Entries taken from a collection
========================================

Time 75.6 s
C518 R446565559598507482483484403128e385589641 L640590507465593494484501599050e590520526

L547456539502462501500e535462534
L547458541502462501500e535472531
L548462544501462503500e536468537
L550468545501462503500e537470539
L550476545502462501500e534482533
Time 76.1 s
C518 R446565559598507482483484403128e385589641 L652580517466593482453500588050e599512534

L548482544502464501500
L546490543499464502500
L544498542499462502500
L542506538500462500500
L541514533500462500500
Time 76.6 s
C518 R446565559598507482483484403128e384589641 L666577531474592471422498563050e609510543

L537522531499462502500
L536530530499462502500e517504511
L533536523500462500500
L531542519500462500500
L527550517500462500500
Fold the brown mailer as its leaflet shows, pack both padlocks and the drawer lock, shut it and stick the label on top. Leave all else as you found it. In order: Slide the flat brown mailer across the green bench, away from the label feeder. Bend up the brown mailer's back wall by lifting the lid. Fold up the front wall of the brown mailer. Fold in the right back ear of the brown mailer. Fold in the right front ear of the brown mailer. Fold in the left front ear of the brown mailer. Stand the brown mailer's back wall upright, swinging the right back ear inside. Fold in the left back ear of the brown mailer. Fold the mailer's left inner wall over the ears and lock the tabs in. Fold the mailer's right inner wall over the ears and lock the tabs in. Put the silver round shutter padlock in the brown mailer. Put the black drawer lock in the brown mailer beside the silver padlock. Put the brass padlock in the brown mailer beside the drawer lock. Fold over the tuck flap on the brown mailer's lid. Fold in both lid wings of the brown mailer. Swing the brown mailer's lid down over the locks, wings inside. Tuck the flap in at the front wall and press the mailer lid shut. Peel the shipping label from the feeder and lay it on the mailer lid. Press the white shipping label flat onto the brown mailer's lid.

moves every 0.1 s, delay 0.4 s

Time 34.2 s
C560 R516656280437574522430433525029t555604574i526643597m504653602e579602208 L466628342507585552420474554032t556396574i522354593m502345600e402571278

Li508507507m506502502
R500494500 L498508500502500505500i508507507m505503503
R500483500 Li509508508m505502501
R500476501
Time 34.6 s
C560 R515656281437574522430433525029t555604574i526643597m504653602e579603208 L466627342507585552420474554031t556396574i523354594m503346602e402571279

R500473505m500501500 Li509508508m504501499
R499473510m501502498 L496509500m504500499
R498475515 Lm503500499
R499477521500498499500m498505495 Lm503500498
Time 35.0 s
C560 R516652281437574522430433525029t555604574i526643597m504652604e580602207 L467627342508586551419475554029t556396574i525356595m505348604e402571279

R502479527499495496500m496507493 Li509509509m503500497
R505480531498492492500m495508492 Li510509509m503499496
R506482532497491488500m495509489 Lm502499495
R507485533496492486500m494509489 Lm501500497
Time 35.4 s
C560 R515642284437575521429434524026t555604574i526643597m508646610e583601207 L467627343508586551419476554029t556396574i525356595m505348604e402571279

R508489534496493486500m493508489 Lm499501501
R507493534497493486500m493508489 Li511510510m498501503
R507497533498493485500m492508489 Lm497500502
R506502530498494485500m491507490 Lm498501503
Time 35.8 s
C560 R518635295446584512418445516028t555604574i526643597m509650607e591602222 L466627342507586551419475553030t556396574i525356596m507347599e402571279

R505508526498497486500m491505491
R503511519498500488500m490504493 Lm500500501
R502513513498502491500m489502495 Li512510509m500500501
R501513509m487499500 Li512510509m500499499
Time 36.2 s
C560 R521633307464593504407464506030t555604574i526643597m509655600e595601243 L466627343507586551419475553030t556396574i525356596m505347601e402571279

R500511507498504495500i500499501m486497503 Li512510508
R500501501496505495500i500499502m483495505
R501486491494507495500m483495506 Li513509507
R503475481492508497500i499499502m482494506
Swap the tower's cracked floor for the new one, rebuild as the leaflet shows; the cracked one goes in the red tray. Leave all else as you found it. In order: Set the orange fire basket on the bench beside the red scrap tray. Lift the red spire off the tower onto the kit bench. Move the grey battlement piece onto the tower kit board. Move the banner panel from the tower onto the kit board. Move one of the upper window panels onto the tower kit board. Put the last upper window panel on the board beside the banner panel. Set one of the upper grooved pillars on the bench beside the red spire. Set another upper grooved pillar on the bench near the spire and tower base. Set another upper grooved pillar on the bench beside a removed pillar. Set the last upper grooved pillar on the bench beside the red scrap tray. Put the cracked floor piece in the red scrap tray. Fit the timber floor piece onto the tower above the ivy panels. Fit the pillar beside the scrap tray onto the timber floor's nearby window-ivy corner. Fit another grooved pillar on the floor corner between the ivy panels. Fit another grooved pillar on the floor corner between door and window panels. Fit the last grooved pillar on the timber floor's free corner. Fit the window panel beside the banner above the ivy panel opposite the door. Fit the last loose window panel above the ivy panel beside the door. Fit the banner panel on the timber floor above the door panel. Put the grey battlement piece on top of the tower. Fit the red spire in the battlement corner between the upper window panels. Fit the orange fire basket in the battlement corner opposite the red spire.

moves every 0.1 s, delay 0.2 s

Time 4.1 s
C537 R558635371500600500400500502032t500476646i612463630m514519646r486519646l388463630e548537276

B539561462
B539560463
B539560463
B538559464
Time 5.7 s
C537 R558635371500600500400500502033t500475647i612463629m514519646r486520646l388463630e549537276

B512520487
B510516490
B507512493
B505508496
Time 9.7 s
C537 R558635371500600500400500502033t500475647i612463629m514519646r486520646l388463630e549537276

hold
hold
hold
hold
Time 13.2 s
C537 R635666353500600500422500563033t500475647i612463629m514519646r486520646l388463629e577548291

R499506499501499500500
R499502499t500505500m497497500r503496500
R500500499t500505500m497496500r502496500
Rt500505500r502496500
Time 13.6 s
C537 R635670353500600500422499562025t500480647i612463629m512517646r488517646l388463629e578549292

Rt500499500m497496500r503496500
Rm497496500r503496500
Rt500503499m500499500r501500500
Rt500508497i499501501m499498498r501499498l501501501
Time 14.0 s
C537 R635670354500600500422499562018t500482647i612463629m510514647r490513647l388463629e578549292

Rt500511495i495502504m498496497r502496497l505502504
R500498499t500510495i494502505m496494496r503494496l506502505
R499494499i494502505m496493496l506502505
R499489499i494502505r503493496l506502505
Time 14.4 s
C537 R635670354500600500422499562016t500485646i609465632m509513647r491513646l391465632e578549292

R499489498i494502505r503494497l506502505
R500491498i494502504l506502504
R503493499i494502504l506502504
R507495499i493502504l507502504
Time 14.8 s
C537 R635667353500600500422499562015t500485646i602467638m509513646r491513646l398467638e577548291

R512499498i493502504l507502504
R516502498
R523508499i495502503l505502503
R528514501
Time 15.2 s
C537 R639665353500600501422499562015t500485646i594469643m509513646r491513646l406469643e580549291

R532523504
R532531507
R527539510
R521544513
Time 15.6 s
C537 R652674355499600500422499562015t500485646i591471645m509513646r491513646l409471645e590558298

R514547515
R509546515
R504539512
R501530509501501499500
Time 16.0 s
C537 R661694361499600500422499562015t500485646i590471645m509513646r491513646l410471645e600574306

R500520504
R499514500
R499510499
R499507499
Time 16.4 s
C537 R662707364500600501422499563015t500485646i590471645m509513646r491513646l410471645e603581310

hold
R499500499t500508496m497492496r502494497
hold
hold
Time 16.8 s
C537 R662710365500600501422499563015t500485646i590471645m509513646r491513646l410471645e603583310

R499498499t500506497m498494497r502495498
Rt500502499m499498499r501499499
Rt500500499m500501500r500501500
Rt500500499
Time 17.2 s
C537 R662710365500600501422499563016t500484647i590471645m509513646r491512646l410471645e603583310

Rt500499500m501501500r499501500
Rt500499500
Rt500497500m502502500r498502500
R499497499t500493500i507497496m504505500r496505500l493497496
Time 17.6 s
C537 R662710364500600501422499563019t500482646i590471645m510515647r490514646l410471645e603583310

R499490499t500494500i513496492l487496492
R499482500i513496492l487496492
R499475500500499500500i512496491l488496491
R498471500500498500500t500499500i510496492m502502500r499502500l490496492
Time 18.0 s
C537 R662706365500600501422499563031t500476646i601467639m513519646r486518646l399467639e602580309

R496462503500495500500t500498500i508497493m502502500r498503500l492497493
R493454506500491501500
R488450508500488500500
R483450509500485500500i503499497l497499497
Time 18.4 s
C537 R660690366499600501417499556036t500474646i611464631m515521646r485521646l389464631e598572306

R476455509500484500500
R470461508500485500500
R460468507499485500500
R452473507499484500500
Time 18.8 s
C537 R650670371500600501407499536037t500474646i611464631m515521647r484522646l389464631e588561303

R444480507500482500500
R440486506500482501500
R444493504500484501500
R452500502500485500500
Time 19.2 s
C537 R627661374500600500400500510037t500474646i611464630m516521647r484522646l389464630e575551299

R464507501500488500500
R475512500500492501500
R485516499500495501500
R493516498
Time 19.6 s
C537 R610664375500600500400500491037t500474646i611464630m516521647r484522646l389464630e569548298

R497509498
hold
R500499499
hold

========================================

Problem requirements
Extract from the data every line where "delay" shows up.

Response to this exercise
moves every 0.1 s, delay 0.4 s
moves every 0.1 s, delay 0.2 s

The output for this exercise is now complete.